We already know that Northern Ireland’s haulage and logistics sector supports our regional and global supply chains and the sectors are vital for the NI economy. Brexit and Covid have highlighted the importance of supply-chains and their associated workers over the past two years. As we are witnessing with the Heavy Goods Vehicle (HGV) driver shortage, labour issues in this sector affect the stability of the entire economy.
As we emerge from the pandemic the NI economy is growing and businesses are seeking more skilled and semi-skilled employees than ever before. The labour pool has not kept up with this growing demand, and this is supported by The Department for Economy’s December 2021 Labour Market figures report, which states “The number of employees receiving pay through HMRC PAYE was 773,400, the highest on record.”
Many sectors of the economy face recruitment challenges and some must also grapple with a demographic challenge as the workforce ages. For logistics businesses, this is exacerbated by the fragmented nature of the sector and the lack of awareness of the range of careers available within logistics. For a number of years, some parts of the sector have struggled to attract new recruits and retain those working in it, relying on agency staff and foreign labour to manage periods of high stress. The reasons are diverse and include perceived lack of career development opportunities and lack of diversity.
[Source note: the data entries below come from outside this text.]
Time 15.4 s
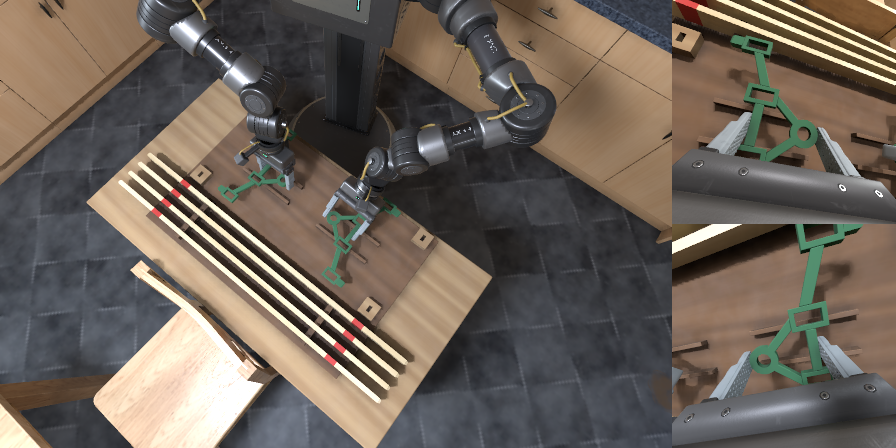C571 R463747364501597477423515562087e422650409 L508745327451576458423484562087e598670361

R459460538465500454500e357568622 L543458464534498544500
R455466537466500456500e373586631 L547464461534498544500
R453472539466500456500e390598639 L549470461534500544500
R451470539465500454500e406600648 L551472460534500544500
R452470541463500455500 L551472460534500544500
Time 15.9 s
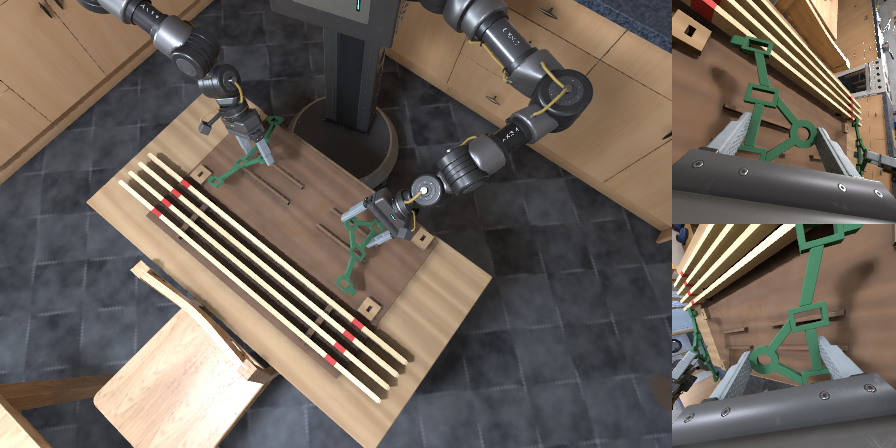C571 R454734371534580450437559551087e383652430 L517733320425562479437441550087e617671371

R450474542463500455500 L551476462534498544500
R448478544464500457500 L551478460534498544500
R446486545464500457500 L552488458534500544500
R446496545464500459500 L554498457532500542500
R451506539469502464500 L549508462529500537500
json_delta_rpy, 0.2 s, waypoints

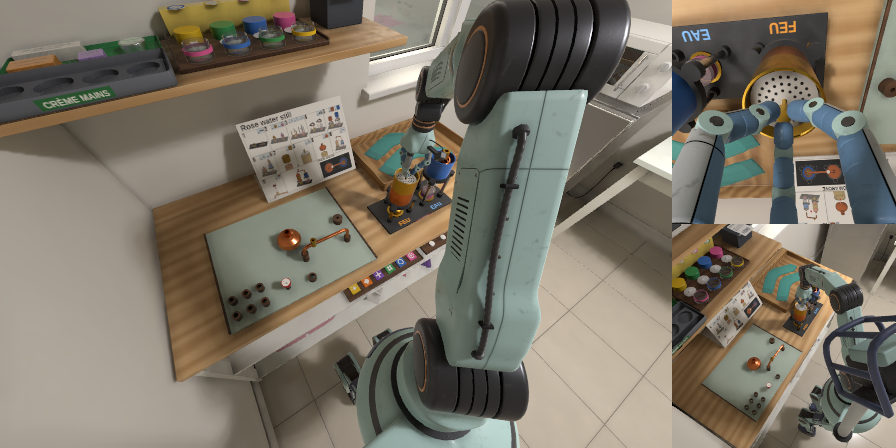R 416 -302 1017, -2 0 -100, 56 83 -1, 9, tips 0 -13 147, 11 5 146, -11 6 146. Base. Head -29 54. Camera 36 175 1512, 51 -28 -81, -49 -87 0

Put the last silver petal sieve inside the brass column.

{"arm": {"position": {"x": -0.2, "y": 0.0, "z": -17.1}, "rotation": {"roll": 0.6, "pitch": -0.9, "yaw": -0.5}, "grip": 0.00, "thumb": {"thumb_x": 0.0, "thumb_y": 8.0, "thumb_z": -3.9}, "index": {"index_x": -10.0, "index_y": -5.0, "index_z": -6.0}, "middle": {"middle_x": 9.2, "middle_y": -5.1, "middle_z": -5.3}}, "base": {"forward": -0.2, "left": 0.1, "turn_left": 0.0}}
To improve resilience of the supply chain, we must improve the labour market for the sector. The freight industry is made up of workers from many different sub sectors. From the crew of container ships and the port workers who load and offload containers, pilots flying cargo in commercial flights and the cargo handlers on the ground that send goods on their way, to the HGV drivers, van drivers and train drivers who get goods to their final destination. There are many more essential jobs in between and the workforce and skills requirements are diverse.
It is important that these businesses not only consider challenges of the current workforce, but that they look ahead to the next generation of logistics workers, ensuring commercial longevity and the ongoing integrity of the supply chain. There are currently trends of an ageing workforce and a strong male bias within the logistics sector, not only on the frontline with drivers but across all roles and levels. Businesses must continue to work on this challenge as well as to attract more participation from a wider range of diverse groups.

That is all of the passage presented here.